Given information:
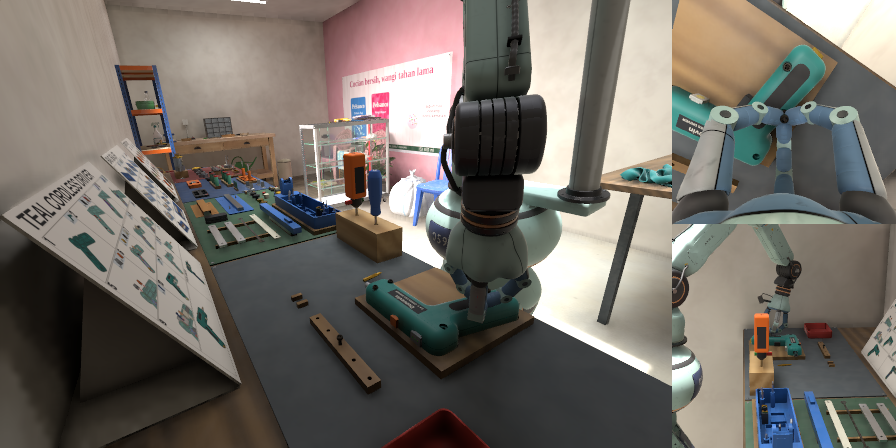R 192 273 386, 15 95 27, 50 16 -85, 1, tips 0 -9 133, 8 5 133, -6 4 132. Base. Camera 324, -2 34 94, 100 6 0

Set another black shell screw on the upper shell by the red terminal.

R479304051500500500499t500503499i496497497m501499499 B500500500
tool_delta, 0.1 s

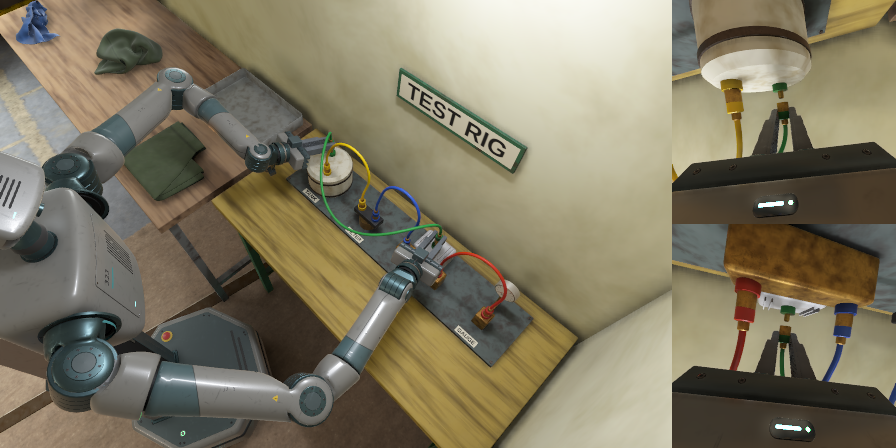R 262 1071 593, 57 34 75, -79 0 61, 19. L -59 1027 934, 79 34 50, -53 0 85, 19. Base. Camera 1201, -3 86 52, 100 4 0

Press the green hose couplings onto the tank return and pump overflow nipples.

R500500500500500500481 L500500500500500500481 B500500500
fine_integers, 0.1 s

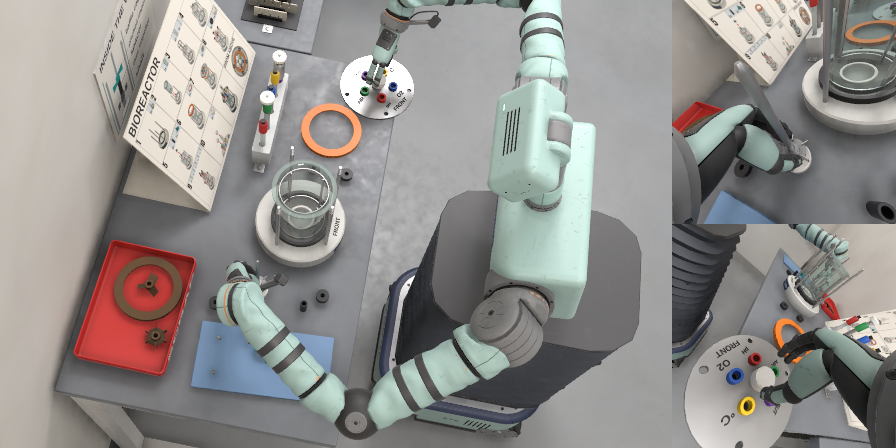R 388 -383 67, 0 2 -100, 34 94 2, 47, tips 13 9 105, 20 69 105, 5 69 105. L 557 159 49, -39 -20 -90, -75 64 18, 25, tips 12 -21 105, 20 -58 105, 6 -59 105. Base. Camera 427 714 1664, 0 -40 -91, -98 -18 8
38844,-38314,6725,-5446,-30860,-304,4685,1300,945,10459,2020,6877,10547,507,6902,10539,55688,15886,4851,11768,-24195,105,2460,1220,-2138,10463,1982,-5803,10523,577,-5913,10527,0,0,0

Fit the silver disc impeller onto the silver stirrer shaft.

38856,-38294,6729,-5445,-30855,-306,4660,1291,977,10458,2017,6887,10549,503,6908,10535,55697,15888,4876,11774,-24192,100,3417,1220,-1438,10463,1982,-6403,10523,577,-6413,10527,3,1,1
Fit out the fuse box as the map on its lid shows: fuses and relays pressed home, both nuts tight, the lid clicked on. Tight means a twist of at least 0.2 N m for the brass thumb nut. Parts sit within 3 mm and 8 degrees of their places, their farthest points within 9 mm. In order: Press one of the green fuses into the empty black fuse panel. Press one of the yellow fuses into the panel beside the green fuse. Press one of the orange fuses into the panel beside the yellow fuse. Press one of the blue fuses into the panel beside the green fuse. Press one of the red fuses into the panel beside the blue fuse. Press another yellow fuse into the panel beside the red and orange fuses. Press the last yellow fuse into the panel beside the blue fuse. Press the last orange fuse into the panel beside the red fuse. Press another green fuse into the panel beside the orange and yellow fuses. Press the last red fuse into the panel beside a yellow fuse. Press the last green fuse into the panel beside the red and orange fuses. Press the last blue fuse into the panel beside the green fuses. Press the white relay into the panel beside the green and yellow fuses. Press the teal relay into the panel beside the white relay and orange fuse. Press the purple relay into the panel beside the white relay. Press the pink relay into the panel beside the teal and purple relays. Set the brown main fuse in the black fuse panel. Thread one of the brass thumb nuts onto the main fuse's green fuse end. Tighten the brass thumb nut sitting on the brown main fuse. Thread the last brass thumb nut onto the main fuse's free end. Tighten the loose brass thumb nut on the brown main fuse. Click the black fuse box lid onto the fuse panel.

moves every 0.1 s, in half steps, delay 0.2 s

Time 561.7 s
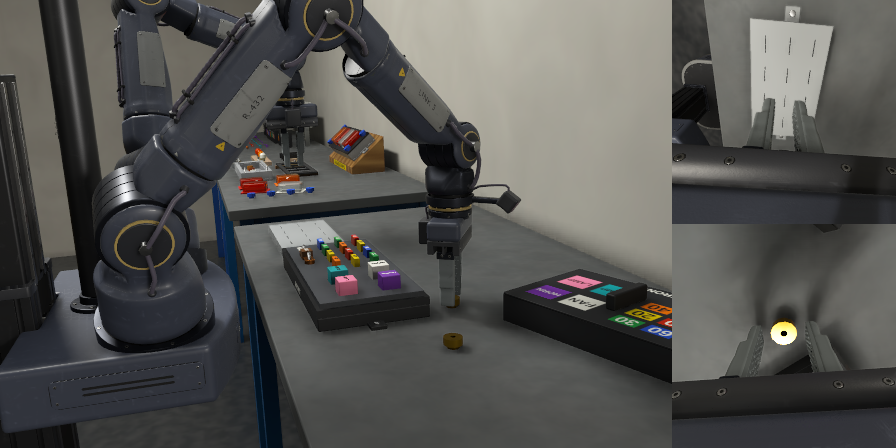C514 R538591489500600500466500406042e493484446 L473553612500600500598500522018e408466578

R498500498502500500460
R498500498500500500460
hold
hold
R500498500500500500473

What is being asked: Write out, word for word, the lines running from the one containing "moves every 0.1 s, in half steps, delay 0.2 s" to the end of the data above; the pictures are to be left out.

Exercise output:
moves every 0.1 s, in half steps, delay 0.2 s

Time 561.7 s
C514 R538591489500600500466500406042e493484446 L473553612500600500598500522018e408466578

R498500498502500500460
R498500498500500500460
hold
hold
R500498500500500500473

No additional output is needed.